August 13, 2012, 11:52 AM — It's budget time again, which is a good chance to assess our information security defenses and decide which areas we can best afford to beef up. Here's a look at what I think we'll be able to add this year.
It's time to make the case for funding in the 2013 budget. Action plan: Prioritize the company's security needs, and have justifications at the ready.
First, I want to increase our investment in security incident and event management. SIEM has been a great investment thus far, helping us thwart attacks and identify other malicious activity that could have resulted in the loss of sensitive data, unauthorized access or a denial-of-service attack on our network. I can point to a lot of things that justify further investment. My plan is to expand our license and add more network sensors to remote offices. The return on those investments will be that more data will be correlated with additional log and netflow feeds from network and server resources.
Next, I want to upgrade the security assessment tools that automatically scan our DMZ infrastructure on a weekly basis, as well as satisfy our regular audit and assessment schedule of internal apps and infrastructure. Our current tools, though fairly effective, lack some of the rich functionality that Qualys, nCircle and Rapid 7 offer. Any of those would give us a more robust, centralized management console, integration with other tools and better reporting options. The productivity gains that these products would make possible are a selling point; the tool we end up choosing should pay for itself in short order just in the area of collecting security compliance data each quarter.

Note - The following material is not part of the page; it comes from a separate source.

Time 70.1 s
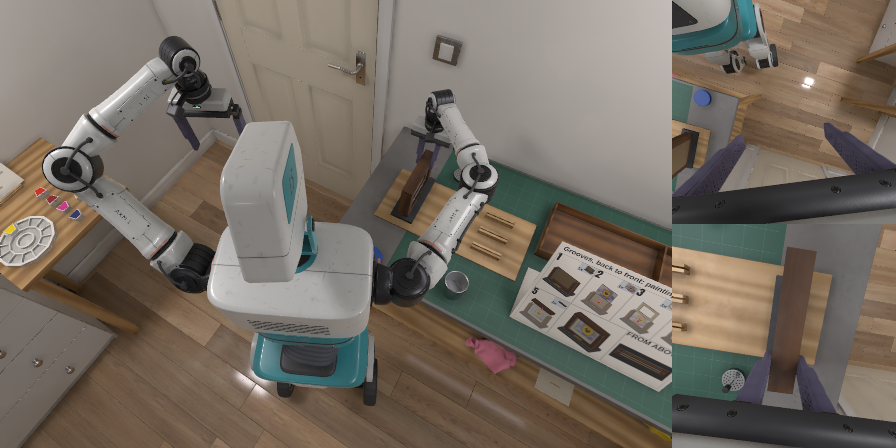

Then there's data leak prevention (DLP). When we implemented DLP earlier this year, our budget didn't allow for any decryption infrastructure. A main feature of DLP is that it can detect documents being sent via Web-based apps such as webmail and personal storage sites, but we need to decrypt the SSL traffic before our DLP tool can inspect the data. In addition, we recently migrated our Exchange deployment to Microsoft's Office 365 cloud offering, so now even our corporate email is encrypted. All of that means we need to buy proxy appliances and then send all our Web traffic to them for decrypting ahead of going to the DLP engine for inspection. We'll be looking at either Cisco or Bluecoat to satisfy this need.